Van 26 december tot en met 6 januari brengt het VPRO-radioprogramma De Avonden het gelegenheidsprogramma 'De donkere dagen'. Hierin dragen twintig schrijvers verhalen voor die over deze bijzondere periode van het jaar gaan.

Deze verhalen mogen duizend woorden tellen, en dienen te gaan over deze bijzondere periode van het jaar. De geïnviteerde auteurs vormen een mix van gevestigde namen en aanstormend talent. Tot de eerste categorie mogen we Gerbrand Bakker, Thomas Verbogt en Dirk van Weelden rekenen. Tot de tweede bijvoorbeeld de kersverse winnaar van de F. Bordewijkprijs Gustaaf Peek (Ik was Amerika) en Jan van Mersbergen, die met Naar de overkant van de nacht een hoogtepunt in zijn jonge oeuvre schreef. Met Sanneke van Hassel, Franca Treur, Elke Geurts en Maartje Wortel is ook de jongste generatie schrijfsters goed vertegenwoordigd. A.L. Snijders en Esther Gerritsen spelen als Gids-columnisten een thuiswedstrijd.

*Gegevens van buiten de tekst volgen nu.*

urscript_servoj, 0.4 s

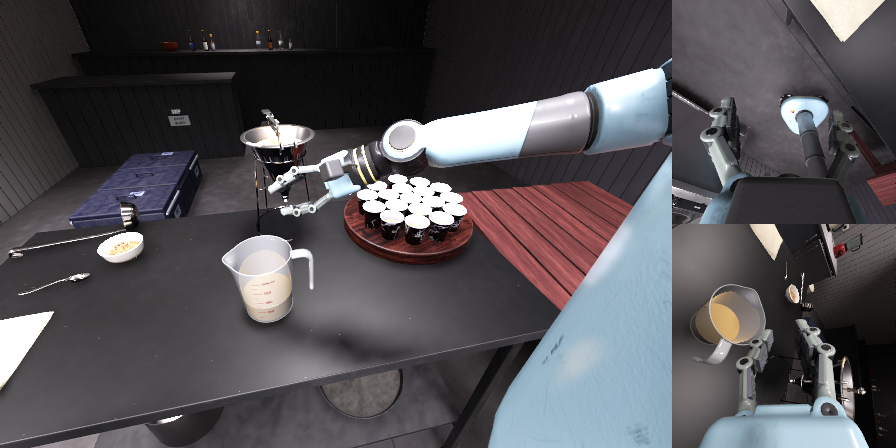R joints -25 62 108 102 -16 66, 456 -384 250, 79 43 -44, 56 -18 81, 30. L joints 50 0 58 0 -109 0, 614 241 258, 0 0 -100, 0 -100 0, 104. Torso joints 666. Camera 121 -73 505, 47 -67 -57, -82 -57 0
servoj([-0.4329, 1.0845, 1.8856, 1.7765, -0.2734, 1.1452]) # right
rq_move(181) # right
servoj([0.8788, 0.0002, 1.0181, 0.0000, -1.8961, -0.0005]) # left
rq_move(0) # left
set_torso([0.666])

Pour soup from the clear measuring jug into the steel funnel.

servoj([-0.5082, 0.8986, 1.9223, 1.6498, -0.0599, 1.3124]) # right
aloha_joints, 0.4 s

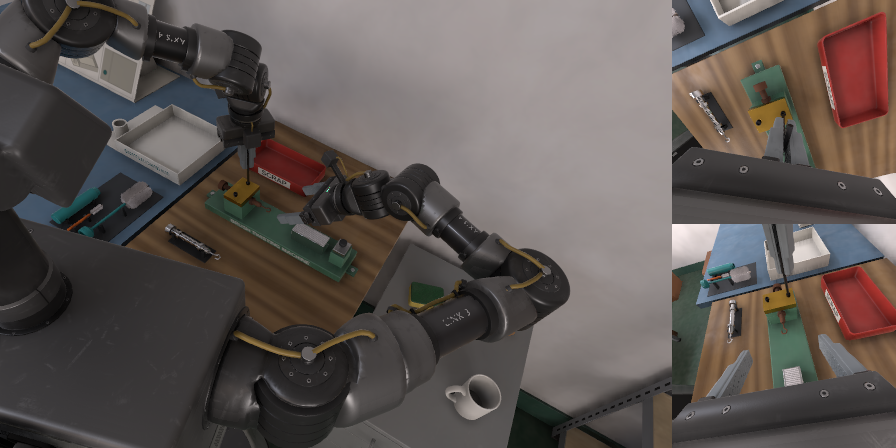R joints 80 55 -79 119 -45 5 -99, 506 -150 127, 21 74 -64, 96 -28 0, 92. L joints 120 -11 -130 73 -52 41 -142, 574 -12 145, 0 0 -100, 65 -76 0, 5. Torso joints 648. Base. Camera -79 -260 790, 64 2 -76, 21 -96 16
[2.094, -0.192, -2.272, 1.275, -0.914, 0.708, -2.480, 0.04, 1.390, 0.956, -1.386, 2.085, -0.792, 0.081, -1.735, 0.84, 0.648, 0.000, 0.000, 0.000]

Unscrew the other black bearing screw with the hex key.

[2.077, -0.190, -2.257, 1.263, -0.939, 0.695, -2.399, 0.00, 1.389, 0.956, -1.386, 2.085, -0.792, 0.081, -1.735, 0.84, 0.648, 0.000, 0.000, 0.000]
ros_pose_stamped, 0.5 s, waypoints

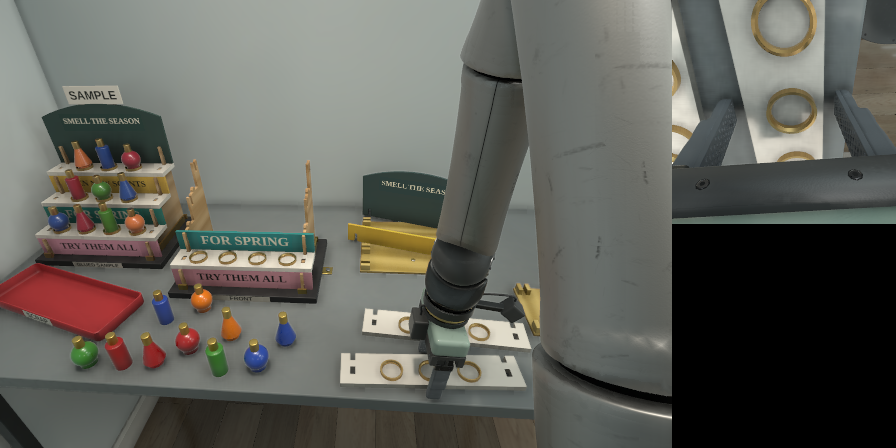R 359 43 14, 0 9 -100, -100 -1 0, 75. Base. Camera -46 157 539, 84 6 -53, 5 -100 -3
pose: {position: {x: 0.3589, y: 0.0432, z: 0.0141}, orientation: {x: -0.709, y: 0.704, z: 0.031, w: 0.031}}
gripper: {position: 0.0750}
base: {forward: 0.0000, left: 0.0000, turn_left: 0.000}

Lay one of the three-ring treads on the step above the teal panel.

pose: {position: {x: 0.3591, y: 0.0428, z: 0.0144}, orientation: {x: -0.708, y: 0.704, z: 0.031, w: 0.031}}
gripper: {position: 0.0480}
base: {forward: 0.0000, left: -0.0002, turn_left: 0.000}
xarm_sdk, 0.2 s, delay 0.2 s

De Avonden: De donkere dagen > Maandag 26 dec t/m vrijdag 6 januari, radio 6, 21.02-23.00 uur

In vuur en vlam

Toneelschrijver Don Duyns schreef speciaal voor De Avonden een kerstverhaal, dat de komende week als feuilleton te volgen is op de elektronische programmagids van de VPRO. Het eerste deel leest u hieronder.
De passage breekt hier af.